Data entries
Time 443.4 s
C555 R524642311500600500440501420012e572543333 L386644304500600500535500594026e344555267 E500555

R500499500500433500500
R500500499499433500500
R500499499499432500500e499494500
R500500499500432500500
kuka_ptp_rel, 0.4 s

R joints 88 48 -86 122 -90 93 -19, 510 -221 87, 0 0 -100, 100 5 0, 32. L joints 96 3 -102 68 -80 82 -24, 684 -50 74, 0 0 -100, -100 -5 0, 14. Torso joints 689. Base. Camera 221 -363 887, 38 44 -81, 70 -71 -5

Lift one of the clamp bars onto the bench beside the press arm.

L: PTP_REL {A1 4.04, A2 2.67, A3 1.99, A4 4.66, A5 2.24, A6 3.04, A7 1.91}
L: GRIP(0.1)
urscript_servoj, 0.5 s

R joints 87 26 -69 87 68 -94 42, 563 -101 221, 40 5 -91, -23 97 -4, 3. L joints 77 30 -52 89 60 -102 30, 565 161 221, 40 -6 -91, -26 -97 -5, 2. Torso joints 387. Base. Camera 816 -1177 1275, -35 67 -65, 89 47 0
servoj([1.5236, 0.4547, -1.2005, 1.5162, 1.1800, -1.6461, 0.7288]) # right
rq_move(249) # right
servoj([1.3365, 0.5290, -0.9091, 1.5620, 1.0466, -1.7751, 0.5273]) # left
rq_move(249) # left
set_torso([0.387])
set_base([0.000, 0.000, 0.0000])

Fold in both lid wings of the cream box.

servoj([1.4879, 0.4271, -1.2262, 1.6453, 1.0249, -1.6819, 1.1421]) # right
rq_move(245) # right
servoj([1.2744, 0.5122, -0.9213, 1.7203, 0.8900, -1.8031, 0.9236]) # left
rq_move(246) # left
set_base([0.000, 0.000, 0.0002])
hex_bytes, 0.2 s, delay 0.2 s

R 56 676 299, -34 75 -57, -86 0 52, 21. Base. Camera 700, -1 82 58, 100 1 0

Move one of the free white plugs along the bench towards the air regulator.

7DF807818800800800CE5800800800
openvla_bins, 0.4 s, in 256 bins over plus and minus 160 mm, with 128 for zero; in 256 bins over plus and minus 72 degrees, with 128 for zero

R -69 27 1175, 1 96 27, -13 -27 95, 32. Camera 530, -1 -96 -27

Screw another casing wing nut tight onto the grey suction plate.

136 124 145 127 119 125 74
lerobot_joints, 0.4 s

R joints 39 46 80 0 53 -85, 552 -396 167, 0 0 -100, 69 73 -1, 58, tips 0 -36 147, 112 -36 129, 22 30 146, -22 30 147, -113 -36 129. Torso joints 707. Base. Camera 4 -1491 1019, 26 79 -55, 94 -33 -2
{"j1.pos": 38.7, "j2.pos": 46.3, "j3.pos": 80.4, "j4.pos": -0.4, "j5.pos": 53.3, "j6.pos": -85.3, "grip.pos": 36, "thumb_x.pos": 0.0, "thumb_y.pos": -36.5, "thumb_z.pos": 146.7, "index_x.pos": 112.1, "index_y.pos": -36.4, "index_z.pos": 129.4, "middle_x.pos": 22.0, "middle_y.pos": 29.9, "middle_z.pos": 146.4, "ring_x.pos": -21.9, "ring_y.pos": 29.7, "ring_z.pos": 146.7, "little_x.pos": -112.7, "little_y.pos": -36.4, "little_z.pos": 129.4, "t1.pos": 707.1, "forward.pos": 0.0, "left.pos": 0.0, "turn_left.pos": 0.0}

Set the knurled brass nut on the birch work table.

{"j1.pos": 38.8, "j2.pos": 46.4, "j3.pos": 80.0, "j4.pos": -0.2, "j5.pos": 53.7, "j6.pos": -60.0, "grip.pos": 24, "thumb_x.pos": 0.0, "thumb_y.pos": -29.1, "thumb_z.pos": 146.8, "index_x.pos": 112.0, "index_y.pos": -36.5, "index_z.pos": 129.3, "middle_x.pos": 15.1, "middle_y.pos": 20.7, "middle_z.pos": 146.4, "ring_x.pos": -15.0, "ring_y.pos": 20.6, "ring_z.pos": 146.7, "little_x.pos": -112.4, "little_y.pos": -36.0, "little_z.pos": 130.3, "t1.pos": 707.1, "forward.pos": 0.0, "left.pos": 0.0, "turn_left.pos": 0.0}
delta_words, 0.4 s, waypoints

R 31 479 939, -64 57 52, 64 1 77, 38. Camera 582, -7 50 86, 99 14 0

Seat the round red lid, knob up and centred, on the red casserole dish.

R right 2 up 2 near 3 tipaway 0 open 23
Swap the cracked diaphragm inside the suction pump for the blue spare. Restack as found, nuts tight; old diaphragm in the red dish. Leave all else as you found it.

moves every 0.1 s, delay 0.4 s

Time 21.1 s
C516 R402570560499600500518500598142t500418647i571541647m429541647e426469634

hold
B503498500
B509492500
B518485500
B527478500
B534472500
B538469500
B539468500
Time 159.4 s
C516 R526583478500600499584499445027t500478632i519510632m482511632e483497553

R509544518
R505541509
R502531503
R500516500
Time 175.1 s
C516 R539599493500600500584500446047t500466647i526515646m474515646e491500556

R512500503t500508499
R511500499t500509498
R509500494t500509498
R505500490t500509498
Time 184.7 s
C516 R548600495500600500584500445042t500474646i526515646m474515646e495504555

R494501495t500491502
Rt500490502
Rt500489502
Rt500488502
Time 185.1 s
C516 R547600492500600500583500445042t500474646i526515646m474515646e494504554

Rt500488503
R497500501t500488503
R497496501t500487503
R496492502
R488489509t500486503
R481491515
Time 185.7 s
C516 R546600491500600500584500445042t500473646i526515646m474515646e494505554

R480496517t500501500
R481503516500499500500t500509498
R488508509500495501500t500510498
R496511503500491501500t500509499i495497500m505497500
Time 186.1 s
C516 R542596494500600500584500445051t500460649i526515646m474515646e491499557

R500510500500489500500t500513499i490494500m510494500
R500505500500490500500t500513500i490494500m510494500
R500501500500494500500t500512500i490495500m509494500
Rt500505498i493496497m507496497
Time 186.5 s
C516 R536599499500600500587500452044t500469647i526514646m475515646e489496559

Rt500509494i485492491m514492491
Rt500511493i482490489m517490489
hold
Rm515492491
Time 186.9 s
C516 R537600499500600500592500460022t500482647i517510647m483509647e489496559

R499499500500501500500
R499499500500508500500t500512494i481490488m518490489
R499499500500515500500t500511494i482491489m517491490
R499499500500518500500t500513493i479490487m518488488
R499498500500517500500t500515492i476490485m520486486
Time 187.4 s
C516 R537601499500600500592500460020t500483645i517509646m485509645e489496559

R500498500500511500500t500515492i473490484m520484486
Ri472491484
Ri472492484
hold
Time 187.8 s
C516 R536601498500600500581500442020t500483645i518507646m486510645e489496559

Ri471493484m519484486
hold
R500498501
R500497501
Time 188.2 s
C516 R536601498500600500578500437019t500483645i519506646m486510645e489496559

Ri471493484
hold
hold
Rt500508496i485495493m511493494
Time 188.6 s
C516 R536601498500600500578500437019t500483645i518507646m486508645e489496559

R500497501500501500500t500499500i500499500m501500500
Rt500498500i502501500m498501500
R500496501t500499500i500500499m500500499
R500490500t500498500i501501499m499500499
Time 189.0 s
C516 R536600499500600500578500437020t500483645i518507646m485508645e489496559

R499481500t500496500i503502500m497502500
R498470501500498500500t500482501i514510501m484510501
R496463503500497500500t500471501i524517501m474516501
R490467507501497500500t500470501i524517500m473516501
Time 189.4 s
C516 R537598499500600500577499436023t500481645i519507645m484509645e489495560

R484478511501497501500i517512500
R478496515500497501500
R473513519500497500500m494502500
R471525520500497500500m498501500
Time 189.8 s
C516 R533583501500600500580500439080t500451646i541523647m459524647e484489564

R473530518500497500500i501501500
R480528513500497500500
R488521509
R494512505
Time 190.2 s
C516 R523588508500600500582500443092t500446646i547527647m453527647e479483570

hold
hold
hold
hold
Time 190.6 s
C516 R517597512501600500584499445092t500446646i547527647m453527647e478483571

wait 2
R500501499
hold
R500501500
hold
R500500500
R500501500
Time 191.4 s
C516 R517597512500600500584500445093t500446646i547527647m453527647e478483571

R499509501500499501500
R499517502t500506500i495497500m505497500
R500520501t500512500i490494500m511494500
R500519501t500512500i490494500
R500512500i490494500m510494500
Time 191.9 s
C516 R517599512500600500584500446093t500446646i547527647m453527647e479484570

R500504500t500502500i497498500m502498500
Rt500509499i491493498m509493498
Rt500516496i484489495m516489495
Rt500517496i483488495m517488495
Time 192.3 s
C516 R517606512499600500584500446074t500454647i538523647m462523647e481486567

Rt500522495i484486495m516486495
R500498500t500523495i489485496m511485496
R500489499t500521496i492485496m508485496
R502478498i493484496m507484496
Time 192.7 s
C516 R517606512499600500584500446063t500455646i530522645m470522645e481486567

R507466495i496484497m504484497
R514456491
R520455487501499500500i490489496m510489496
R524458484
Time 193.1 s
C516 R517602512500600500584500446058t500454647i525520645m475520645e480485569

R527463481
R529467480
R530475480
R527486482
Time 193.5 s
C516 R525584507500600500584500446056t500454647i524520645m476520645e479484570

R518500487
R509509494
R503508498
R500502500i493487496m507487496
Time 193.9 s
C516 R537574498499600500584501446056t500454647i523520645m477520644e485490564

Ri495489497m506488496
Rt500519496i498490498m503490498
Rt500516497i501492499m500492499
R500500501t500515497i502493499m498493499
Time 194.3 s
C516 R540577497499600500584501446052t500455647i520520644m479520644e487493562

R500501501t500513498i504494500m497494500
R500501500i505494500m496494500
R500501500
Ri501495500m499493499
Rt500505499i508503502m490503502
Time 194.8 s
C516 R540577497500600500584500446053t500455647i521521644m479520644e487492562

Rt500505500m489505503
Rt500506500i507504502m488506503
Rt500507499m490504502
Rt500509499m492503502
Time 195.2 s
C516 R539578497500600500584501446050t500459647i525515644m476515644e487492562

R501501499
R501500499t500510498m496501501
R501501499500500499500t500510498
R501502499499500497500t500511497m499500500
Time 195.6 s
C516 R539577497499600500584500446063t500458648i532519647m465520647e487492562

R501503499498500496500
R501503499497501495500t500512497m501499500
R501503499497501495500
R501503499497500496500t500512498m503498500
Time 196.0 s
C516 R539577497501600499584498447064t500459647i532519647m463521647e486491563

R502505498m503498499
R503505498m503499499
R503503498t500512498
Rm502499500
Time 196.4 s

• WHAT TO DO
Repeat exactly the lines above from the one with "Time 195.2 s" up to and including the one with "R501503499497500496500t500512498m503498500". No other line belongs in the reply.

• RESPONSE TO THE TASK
Time 195.2 s
C516 R539578497500600500584501446050t500459647i525515644m476515644e487492562

R501501499
R501500499t500510498m496501501
R501501499500500499500t500510498
R501502499499500497500t500511497m499500500
Time 195.6 s
C516 R539577497499600500584500446063t500458648i532519647m465520647e487492562

R501503499498500496500
R501503499497501495500t500512497m501499500
R501503499497501495500
R501503499497500496500t500512498m503498500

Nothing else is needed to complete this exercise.